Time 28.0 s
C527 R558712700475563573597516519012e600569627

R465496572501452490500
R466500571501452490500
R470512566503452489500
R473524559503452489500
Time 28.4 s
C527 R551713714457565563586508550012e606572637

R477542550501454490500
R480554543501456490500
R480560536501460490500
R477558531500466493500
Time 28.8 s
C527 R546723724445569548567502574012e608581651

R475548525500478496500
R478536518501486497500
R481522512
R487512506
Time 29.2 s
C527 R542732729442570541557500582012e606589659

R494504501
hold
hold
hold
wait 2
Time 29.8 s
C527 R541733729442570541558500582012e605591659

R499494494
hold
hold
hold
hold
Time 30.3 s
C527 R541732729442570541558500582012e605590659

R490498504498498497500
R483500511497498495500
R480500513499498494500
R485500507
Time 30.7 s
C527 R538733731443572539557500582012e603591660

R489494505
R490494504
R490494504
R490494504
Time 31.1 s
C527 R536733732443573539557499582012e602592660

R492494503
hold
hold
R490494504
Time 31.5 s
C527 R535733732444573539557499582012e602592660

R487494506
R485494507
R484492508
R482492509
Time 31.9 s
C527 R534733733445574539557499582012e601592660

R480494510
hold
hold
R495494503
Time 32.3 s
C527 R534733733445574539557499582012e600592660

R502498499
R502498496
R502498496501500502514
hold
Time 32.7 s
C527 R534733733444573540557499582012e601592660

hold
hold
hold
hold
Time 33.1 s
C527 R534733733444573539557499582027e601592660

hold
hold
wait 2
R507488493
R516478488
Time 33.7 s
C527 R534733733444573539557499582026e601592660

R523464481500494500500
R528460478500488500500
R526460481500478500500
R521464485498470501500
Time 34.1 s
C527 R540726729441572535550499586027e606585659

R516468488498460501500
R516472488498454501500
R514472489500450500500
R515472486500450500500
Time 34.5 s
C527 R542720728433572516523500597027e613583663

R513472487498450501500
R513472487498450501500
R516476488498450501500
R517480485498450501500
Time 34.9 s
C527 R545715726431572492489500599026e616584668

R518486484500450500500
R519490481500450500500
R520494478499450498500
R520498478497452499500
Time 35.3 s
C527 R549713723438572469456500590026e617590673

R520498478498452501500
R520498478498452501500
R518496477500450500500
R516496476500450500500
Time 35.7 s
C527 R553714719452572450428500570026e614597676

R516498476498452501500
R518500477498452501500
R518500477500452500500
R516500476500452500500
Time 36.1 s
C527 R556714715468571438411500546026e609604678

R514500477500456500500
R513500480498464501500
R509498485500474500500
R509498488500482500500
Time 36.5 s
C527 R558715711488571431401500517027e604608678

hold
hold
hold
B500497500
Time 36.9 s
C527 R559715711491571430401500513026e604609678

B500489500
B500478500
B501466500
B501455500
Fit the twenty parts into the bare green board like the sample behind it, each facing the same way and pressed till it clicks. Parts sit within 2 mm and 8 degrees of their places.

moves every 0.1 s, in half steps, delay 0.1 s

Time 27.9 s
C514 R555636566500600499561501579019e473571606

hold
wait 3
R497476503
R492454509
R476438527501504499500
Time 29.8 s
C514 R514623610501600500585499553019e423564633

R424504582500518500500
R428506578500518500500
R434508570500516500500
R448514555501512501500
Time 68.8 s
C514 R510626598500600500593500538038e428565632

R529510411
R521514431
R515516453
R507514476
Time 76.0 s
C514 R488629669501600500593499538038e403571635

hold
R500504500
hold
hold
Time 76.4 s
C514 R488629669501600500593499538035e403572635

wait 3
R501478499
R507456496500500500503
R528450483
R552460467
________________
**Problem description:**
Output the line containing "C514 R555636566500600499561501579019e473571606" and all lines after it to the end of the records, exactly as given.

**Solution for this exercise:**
C514 R555636566500600499561501579019e473571606

hold
wait 3
R497476503
R492454509
R476438527501504499500
Time 29.8 s
C514 R514623610501600500585499553019e423564633

R424504582500518500500
R428506578500518500500
R434508570500516500500
R448514555501512501500
Time 68.8 s
C514 R510626598500600500593500538038e428565632

R529510411
R521514431
R515516453
R507514476
Time 76.0 s
C514 R488629669501600500593499538038e403571635

hold
R500504500
hold
hold
Time 76.4 s
C514 R488629669501600500593499538035e403572635

wait 3
R501478499
R507456496500500500503
R528450483
R552460467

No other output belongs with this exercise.